The following letters were written by Mr. Adams, while embassador at St. Petersburgh, to one of his sons, who was at school in Massachusetts. Their purpose is the inculcation of a love and reverence for the Holy Scriptures, and a delight in their perusal and study. Throughout his long life, Mr. Adams was himself a daily and devout reader of the Scriptures, and delighted in comparing and considering them in the various languages with which he was familiar, hoping thereby to acquire a nicer and clearer appreciation of their meaning. The Bible was emphatically his counsel and monitor through life, and the fruits of its guidance are seen in the unsullied character which he bore through the turbid waters of political contention to his final earthly rest. Though long and fiercely opposed and contemned in life, he left no man behind him who would wish to fix a stain on the name he has inscribed so high on the roll of his country’s most gifted and illustrious sons.
The intrinsic value of these letters, their familiar and lucid style, their profound and comprehensive views, their candid and reverent spirit, must win for them a large measure of the public attention and esteem. But, apart from even this, the testimony so unconsciously borne by their pure-minded and profoundly learned author to the truth and excellence of the Christian faith and records, will not be lightly regarded. It is no slight testimonial to the verity and worth of Christianity, that in all ages since its promulgation, the great mass of those who have risen to eminence by their profound wisdom, integrity, and philanthropy, have recognised and reverenced in Jesus of Nazareth, the Son of the living God. To the names of Augustine, Xavier, Fenelon, Milton, Newton, Locke, Lavater, Howard, Chateaubriand, and their thousands of compeers in Christian faith, among the world’s wisest and noblest, it is not without pride that the American may add, from among his countrymen, those of such men as Washington, Jay, Patrick Henry, and John Quincy Adams.

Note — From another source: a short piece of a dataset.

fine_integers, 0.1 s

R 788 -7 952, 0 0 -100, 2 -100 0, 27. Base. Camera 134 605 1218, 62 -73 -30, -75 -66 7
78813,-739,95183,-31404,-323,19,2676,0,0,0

THE BIBLE AND ITS TEACHINGS
LETTER I.
St. Petersburg, Sept., 1811
MY DEAR SON: In your letter of the 18th January to your mother, you mentioned that you read to your aunt a chapter in the Bible or a section of Doddridge’s Annotations every evening. This information gave me real pleasure; for so great is my veneration for the Bible, and so strong my belief, that when duly read and meditated on, it is of all books in the world, that which contributes most to make men good, wise, and happy — that the earlier my children begin to read it, the more steadily they pursue the practice of reading it throughout their lives, the more lively and confident will be my hopes that they will prove useful citizens to their country, respectable members of society, and a real blessing to their parents. But I hope you have now arrived at an age to understand that reading, even in the Bible, is a thing in itself, neither good nor bad, but that all the good which can be drawn from it, is by the use and improvement of what you have read, with the help of your own reflection. Young people sometimes boast of how many books, and how much they have read; when, instead of boasting, they ought to be ashamed of having wasted so much time, to so little profit.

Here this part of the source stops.